Initializes a base printer.

Parameters:
  • scal_printer – The SymPy printer for scalar quantities.
  • indexed_proc_cb – It is going to be called with context nodes with base and indices (in both the root and for each indexed factors, as described in transl()) to do additional processing. For most tasks, mangle_base() can be helpful.
transl(tensor_def: drudge.drudge.TensorDef) → types.SimpleNamespace[source]

Translate tensor definition into context for template rendering.

This function will translate the given tensor definition into a simple namespace that could be easily used as the context in the actual Jinja template rendering.

The context contains fields,

base
A printed form for the base of the tensor definition.
indices
A list of external indices. For each entry, keys index and range are present to give the printed form of the index and the range object that it is over. For convenience, lower, upper, and size have the printed form of lower/upper bounds and the size of the range. We also have lower_expr, upper_expr, and size_expr for the unprinted expression of them.
terms

A list of terms for the tensor, with each entry being a simple namespace with keys,

sums
A list of summations in the tensor term. Its entries are in the same format as the external indices for tarrays.
phase
+ sign or - sign. For the phase of the term.
numerator
The printed form of the numerator of the coefficient of the term. It can be a simple 1 string.
denominator
The printed form of the denominator.
indexed_factors
The indexed factors of the term. Each is given as a simple namespace with key base for the printed form of the base, and a key indices giving the indices to the key, in the same format as the indices field of the base context.
other_factors
Factors which are not simple indexed quantity, given as a list of the printed form directly.

The actual content of the context can also be customized by overriding the proc_ctx() in subclasses.

proc_ctx(tensor_def: drudge.drudge.TensorDef, term: typing.Union[drudge.term.Term, NoneType], tensor_entry: types.SimpleNamespace, term_entry: typing.Union[types.SimpleNamespace, NoneType])[source]

Make additional processing of the rendering context.

This method can be override to make additional processing on the rendering context described in transl() to perform additional customization or to make more information available.

It will be called for each of the terms during the processing. And finally it will be called again with the term given as None for a final processing.

By default, the indexed quantities nodes are processed by the user-given call-back.

render(templ_name: str, ctx: types.SimpleNamespace) → str[source]

Render the given context for the given template.

Meaningful subclass methods can call this function for actual functionality.

__weakref__

list of weak references to the object (if defined)

gristmill.mangle_base(func)[source]

Mangle the base names in the indexed nodes in template context.

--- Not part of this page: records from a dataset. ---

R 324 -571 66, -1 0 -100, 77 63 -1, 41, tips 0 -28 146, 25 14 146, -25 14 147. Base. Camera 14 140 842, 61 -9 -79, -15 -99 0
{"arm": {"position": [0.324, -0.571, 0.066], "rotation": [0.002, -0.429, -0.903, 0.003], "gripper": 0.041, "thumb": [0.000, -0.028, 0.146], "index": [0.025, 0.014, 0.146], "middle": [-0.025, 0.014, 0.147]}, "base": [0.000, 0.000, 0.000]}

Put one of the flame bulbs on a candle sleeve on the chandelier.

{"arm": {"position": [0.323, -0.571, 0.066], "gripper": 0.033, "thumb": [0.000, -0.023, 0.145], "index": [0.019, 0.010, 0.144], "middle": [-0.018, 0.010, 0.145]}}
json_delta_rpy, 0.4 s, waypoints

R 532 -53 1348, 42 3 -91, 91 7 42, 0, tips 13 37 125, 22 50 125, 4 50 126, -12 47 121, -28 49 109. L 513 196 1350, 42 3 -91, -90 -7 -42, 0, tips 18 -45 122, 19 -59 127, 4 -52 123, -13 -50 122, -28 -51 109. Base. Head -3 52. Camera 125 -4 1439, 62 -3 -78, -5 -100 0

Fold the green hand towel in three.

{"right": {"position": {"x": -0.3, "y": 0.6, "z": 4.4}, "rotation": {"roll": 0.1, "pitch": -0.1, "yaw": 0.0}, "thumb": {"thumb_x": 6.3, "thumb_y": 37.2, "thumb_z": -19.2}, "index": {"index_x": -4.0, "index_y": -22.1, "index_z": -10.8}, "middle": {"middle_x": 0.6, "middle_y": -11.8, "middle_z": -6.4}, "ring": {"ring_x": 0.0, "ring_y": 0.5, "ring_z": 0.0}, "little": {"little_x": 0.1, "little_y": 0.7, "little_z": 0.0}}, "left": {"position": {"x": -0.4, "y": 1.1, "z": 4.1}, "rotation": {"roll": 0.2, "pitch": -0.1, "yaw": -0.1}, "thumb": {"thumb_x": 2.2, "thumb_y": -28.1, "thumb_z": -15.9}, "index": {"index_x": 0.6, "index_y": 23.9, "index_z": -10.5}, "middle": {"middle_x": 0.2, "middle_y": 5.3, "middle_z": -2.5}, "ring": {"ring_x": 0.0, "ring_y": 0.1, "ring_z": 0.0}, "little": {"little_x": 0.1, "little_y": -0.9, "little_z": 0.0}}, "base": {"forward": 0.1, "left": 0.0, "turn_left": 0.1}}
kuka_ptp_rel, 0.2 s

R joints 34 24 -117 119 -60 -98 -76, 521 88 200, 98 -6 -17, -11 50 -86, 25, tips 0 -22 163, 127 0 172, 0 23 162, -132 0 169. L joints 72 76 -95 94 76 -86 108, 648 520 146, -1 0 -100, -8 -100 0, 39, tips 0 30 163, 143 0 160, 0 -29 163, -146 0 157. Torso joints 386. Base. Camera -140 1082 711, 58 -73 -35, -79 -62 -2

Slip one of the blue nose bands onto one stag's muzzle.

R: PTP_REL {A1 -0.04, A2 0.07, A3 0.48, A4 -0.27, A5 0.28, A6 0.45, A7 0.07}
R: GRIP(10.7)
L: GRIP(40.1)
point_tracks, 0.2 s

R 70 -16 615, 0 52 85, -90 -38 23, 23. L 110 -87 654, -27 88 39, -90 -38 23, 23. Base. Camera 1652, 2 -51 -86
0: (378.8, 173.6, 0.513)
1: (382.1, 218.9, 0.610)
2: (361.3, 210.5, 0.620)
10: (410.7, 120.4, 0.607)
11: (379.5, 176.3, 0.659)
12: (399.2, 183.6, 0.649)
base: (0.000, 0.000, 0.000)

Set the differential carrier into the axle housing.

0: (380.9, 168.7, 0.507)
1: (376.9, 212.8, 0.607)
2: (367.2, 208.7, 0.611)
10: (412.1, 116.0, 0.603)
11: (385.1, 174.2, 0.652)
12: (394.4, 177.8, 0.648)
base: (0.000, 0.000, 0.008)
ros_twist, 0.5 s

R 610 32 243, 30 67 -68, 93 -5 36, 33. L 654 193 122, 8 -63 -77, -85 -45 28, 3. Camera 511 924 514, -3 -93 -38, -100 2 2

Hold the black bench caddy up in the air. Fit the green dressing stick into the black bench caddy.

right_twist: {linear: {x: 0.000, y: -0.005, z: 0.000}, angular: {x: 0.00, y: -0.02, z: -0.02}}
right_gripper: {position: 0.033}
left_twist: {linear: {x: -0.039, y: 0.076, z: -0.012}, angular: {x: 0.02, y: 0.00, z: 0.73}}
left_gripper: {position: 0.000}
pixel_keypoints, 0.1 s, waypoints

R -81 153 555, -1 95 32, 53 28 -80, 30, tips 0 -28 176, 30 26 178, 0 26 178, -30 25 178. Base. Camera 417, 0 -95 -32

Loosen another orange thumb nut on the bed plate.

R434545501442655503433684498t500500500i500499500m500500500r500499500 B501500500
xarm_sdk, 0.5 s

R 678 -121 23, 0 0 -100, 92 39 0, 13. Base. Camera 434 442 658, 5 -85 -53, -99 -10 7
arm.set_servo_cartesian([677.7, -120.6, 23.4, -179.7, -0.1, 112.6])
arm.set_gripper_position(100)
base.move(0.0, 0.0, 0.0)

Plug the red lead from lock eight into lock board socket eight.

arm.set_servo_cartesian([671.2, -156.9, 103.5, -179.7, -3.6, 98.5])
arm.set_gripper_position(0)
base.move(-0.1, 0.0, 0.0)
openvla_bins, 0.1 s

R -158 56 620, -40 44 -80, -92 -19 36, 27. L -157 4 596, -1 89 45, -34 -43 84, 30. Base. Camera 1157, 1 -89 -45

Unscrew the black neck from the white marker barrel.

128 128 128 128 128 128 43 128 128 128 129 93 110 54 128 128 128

A function taking the printed string for an indexed base and a list of its indices, as described in BasePrinter.transl(), to return a new mangled base name can be given to get a function call-back compatible with the indexed_proc_cb argument of BasePrinter.__init__() constructor.

This function can also be used as a function decorator. For instance, for a tensor with name f, when we have operations on subspaces of the indices but the tensor is stored as a whole, we might want to print the base as slices depending on the range of the indices given to it. If we have two ranges stored in variables o and v and they are over the indices 0:m and m:n, the following function:

@mangle_base
def print_indexed_base(base, indices):
    o_slice = '0:m'
    v_slice = 'm:n'
    if base == 'f':
        return 'f[{}]'.format(','.join(
            o_slice if i.range == o else v_slice for i in indices
        ))
    else:
        return base

can be given to the indexed_proc_cb argument of BasePrinter.__init__() constructor, so that all appearances of f will be printed as the correct slice depending on the range of the indices. When different slices of f are actually stored in different variables, we can also return the correct variable name inside the function.

class gristmill.ImperativeCodePrinter(scal_printer: sympy.printing.printer.Printer, print_indexed_cb, global_indent=1, indent_size=4, max_width=80, line_cont='', breakable_regex='(\s*[+-]\s*)', stmt_end='', add_globals=None, add_filters=None, add_tests=None, add_templ=None, **kwargs)[source]

Printer for automatic generation of naive imperative code.

This printer supports the printing of the evaluation of tensor expressions by simple loops and arithmetic operations.

This is mostly a base class that is going to be subclassed for different languages. For each language, mostly just the options for the language could be given in the super initializer. Most important ones are the printer for the scalar expressions and the formatter of loops, as well as some definition of literals and operators.

__init__(scal_printer: sympy.printing.printer.Printer, print_indexed_cb, global_indent=1, indent_size=4, max_width=80, line_cont='', breakable_regex='(\\s*[+-]\\s*)', stmt_end='', add_globals=None, add_filters=None, add_tests=None, add_templ=None, **kwargs)[source]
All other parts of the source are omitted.